PPMII has been one of those state-of-the-art ppm implementations which
I am sure many must have had a hard time understanding (Me being one of
them).

I havent really gone into details of this part of code so cant offer
much help here.

If someone who has unravelled the mystery of this code can post a code
walkthrough or atleast a well commented version of the code, it will be
great.

Sachin Garg [India]
http://www.sachingarg.com


 0

Looks like an initialization of escape estimation from binary
contexts.  Dmitry's ppmd compressor is, I believe, aimed toward
"textual data" as he puts it.  I would assume that this means he is
initializing the escape estimation from binary contexts with values
generated from typical text sources.

Try setting all the values to 1 or 0 to see if it makes much of
a difference in compression ratios.  (assuming that doesn't cause
the encoder/decoder to fail).

- Michael

Sachin Garg wrote:
> George Herring wrote:
> > I have studied the paper "PPM: one step to practicality", which is
> > really interesting, and I have gone through PPMII Source code, which is
> > very complex to understand, and Especially,
> > InitBinEsc[]={0x3CDD,0x1F3F,0x59BF,0x48F3,0x64A1,0x5ABC,0x6632,0x6051}
> > array seems to be the seed for generation of BinSumm table
> >
> > Can any one explain how Dmitry Shkarin estimated values for
> > InitBinEsc[].
> > I hope these table is responsible for better compression for textual
> > data.
>
> PPMII has been one of those state-of-the-art ppm implementations which
> I am sure many must have had a hard time understanding (Me being one of
> them).
>
> I havent really gone into details of this part of code so cant offer
> much help here.
>
> If someone who has unravelled the mystery of this code can post a code
> walkthrough or atleast a well commented version of the code, it will be
> great.
>
> Sachin Garg [India]
> http://www.sachingarg.com


 0

Sachin Garg wrote:
>
> PPMII has been one of those state-of-the-art ppm implementations which
> I am sure many must have had a hard time understanding (Me being one of
> them).
>
> I havent really gone into details of this part of code so cant offer
> much help here.
>
> If someone who has unravelled the mystery of this code can post a code
> walkthrough or atleast a well commented version of the code, it will be
> great.
>

A few months ago I spent a while going over Dmitry's papers and
eventually got the Information Inheritance stuff working.

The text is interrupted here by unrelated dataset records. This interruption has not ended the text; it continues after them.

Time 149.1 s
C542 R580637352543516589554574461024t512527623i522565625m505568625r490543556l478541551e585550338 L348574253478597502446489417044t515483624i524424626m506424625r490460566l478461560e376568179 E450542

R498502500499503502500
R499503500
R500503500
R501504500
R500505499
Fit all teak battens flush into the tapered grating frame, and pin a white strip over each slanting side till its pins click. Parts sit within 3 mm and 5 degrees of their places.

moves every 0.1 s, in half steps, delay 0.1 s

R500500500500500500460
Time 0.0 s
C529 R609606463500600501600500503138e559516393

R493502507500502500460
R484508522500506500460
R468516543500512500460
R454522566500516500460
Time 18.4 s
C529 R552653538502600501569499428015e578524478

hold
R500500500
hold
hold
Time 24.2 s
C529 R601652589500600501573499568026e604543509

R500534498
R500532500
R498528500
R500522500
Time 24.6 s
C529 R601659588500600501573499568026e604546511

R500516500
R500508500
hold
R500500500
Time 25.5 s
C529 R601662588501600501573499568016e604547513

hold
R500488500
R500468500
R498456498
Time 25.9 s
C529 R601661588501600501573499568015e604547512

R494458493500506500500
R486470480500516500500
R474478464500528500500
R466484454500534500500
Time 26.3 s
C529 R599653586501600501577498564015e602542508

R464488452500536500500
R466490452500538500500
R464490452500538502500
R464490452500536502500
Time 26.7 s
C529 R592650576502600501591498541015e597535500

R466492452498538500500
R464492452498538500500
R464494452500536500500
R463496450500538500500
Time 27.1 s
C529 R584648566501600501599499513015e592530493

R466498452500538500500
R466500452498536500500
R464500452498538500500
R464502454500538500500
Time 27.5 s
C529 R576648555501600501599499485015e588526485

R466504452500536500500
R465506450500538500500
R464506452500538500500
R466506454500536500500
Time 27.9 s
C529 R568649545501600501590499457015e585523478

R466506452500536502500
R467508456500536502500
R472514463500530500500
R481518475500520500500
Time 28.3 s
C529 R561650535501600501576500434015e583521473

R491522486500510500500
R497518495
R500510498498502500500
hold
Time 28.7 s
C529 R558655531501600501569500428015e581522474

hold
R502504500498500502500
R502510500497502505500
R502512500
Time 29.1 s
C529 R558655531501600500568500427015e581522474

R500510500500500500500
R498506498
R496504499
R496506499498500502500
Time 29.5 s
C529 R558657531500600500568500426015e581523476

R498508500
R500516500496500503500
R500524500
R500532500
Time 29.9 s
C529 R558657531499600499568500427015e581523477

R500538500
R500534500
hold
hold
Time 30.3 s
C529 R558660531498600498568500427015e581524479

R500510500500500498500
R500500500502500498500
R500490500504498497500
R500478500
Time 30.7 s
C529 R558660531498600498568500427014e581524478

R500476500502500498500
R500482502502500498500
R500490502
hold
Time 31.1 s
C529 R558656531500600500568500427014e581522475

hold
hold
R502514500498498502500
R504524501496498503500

You can see my code that does PPM with the Information Inheritance trick
(but no SEE) here
http://dclib.sourceforge.net/entropy_encoder_model/entropy_encoder_model_kernel_5.h.html

I think the code is easier to understand than Dmitry's but it is still
complex :)

 0

I have also tried the code PPMII, which is especially implemented for
textual data. The dimension of BinSumm table is 25x64.  Each column is
further subdivided depending on sequence of symbols.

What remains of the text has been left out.